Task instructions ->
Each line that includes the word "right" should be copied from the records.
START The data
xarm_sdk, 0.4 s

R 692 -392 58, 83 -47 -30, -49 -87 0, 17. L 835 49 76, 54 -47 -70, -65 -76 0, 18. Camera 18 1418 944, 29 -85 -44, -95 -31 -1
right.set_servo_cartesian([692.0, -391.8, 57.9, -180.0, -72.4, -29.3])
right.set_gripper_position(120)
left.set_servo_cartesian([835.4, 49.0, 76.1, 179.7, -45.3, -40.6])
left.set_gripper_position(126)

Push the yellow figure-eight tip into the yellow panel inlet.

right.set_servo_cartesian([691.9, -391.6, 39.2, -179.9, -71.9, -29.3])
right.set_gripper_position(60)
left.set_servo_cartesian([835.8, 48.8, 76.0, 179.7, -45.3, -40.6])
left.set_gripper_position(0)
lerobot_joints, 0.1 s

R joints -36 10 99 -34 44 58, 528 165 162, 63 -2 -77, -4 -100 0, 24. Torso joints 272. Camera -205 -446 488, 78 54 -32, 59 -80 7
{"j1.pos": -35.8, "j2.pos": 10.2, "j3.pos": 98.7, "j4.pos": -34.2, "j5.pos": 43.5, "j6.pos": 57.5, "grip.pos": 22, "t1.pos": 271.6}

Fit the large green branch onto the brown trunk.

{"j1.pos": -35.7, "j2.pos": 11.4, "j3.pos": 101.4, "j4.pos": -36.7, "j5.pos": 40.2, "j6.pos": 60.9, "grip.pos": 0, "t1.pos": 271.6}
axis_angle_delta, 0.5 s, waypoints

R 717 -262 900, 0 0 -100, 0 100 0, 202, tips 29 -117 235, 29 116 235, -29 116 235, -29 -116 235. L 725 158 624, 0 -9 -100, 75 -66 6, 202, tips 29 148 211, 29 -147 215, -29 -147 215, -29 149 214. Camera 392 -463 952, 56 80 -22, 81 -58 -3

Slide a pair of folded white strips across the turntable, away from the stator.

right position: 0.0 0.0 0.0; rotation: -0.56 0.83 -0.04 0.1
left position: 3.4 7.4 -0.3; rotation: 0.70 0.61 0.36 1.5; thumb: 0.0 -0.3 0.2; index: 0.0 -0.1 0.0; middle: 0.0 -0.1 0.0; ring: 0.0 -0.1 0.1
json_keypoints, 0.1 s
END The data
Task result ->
right.set_servo_cartesian([692.0, -391.8, 57.9, -180.0, -72.4, -29.3])
right.set_gripper_position(120)
right.set_servo_cartesian([691.9, -391.6, 39.2, -179.9, -71.9, -29.3])
right.set_gripper_position(60)
right position: 0.0 0.0 0.0; rotation: -0.56 0.83 -0.04 0.1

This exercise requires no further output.